Work, Energy and Power Questions

[gamx]

[SOLVED] Work, Energy and Power Questions

Question 1
A well trained soldier with a combat mass of 93 kg is able to jump from a height of 1.5 m and land safely by squatting down at a uniform rate as he lands. He squats down by 0.71 m. What force (in N) does his legs exert during the squatting process?

Question 2
There are 21 steps between each storey. The height of each storey is 2.8 m. From these data, estimate the efficiency of stair climbing (at 116 steps per minute) by the average person of 75 kg mass . (Hint: consider the gravitational potential energy gained and the energy consumed by a person climbing the stairs)

Any help is appreciated

 

[GTrax]

The rules are - you have to show us your attempt to solve it.
We will maybe give a hint. Get aware of Newton's Laws. They result in equations of motion. You need these to solve this.

Break up the problem into parts. Figure the part where the soldier drops, up to just before he lands. Then figure the part after he contacts, and brings himself to a halt. Ask yourself what force it takes to do this. At all times, keep in mind all the forces on the soldier.

 

[gamx]

The rules are - you have to show us your attempt to solve it.
We will maybe give a hint. Get aware of Newton's Laws. They result in equations of motion. You need these to solve this.
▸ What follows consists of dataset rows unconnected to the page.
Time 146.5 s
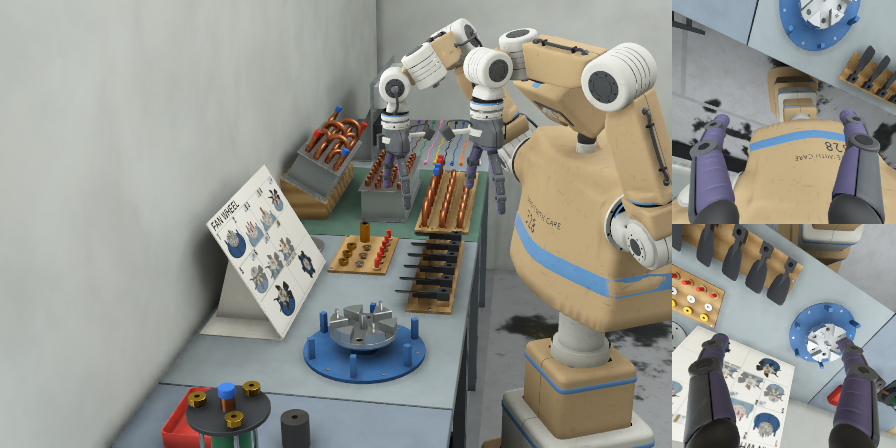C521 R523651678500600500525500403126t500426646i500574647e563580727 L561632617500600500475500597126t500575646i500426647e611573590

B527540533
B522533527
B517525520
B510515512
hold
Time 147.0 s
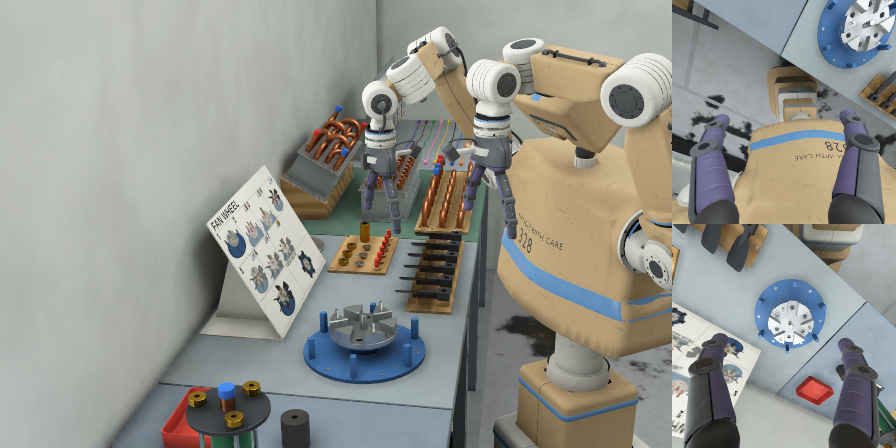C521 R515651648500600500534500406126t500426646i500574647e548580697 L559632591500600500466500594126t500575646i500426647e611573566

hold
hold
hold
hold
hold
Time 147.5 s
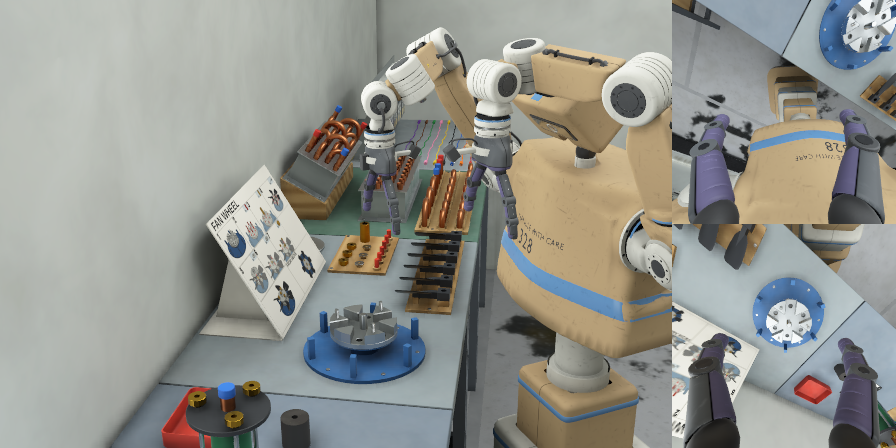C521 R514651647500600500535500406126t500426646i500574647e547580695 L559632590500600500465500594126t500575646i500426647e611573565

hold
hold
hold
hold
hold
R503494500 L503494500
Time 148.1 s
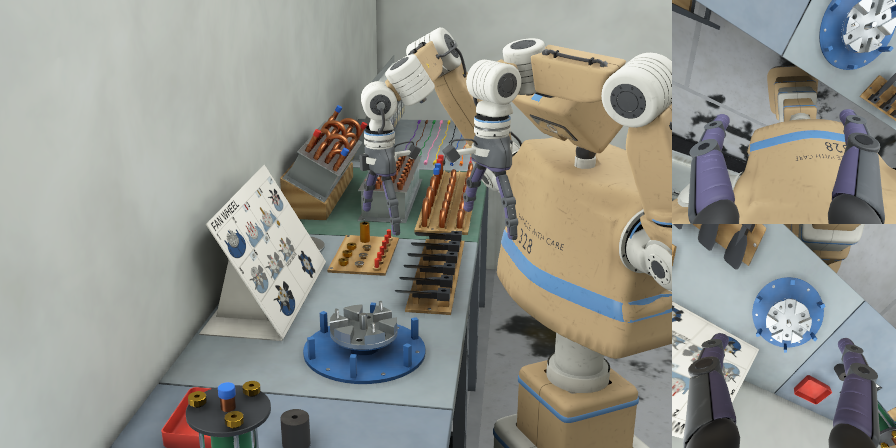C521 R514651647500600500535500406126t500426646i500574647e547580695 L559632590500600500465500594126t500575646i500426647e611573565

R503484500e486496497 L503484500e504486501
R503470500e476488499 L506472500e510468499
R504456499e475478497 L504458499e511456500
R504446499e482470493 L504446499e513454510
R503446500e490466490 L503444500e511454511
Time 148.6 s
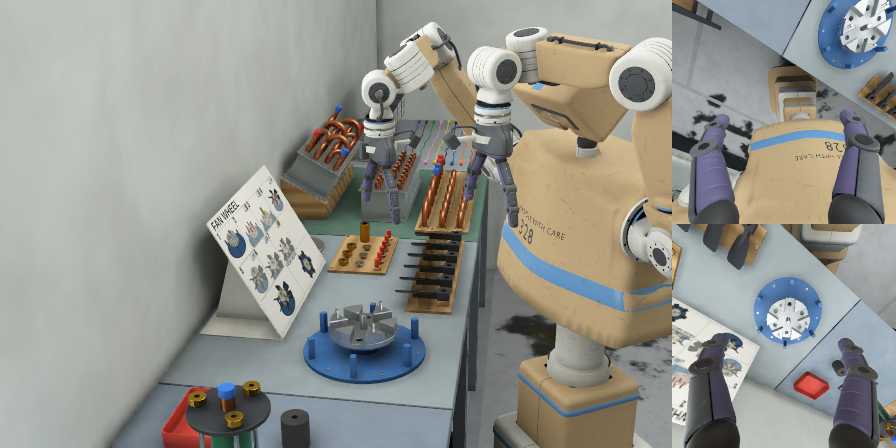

Break up the problem into parts. Figure the part where the soldier drops, up to just before he lands. Then figure the part after he contacts, and brings himself to a halt. Ask yourself what force it takes to do this. At all times, keep in mind all the forces on the soldier.

For the 1st question i started off with finding the gravitational potential energy by using E = mgh but i got stuck.

The 2nd question involves finding the total energy output divided by energy input to get the efficiency.

Kinda stuck :S

 

[gamx]

Still making no headway on this topic, anyone care to lend a helping hand?

 

[GTrax]

There are two ways you can get to the speed the soldier attained during the drop.

One way is to know that all stuff, light or heavy, drops at the same rate. Comedy now - get fixed in your mind the image of Galileo dropping rocks from the Leaning Tower of Pisa, even if its an urban myth! The soldier's 93 kg is not going to make any difference to how fast he arrives! You don't need Newton for this bit. You only need to understand what an acceleration is.

Something dropped 1.5 metres. The acceleration was g metres per second per second. The extra "per second" is not a typo. We say "metres per second squared". There are simple equations to figure how long it takes to drop. A time in seconds. Darn it though, you were given a distance instead, but that's OK, because wherever you find some equations of motion, you find a simple one that let's you plug in the drop time and get at the velocity of soldier splat.

The "other" way is to say the potential energy m.g.h at the start will equal the kinetic energy (1/2)*m*v^2 when he arrives. You are after the 'v'. This is more direct, but I assure you it will not be enough to then figure the second part where the soldier is coming to a halt, involving forces and Mr. Newton.

OK, so Google is your friend, and Wiki knows all. Now go to
http://en.wikipedia.org/wiki/Equation_of_motion and look for "classic". Knowing that his initial velocity was zero helps, because the some equation terms become zero, leaving only an easy acceleration bit. Try and figure the velocity of arrival. Use that as the initial velocity and apply the equations again, but in reverse - this time to get at the acceleration that brought him to a halt in 0.71 metres.

Getting the signs right is important here. If you arbitrarily choose downwards to be positive, then you will get a negative acceleration (a de-celeration?) that halts his motion. One of the numbers you need is his final velocity. (Yes - zero is a valid velocity!)
To come to a halt, he gets accelerated upwards, even though his slowing motion was downwards. Go after that value of acceleration.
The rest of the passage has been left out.